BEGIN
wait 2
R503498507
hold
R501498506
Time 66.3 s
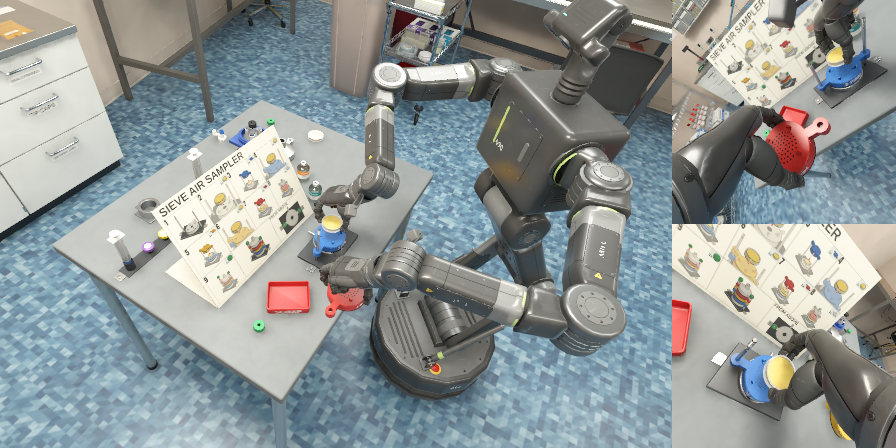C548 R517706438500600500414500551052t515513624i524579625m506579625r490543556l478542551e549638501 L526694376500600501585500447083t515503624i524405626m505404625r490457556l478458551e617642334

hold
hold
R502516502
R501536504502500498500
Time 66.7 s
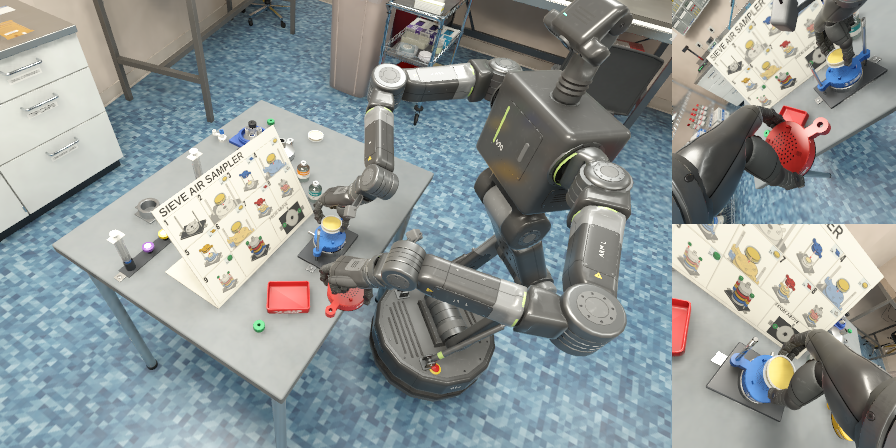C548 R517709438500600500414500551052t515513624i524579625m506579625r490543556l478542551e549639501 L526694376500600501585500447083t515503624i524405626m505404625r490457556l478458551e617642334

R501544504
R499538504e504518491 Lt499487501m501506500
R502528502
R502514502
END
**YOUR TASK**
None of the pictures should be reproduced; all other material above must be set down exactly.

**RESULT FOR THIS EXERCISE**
wait 2
R503498507
hold
R501498506
Time 66.3 s
C548 R517706438500600500414500551052t515513624i524579625m506579625r490543556l478542551e549638501 L526694376500600501585500447083t515503624i524405626m505404625r490457556l478458551e617642334

hold
hold
R502516502
R501536504502500498500
Time 66.7 s
C548 R517709438500600500414500551052t515513624i524579625m506579625r490543556l478542551e549639501 L526694376500600501585500447083t515503624i524405626m505404625r490457556l478458551e617642334

R501544504
R499538504e504518491 Lt499487501m501506500
R502528502
R502514502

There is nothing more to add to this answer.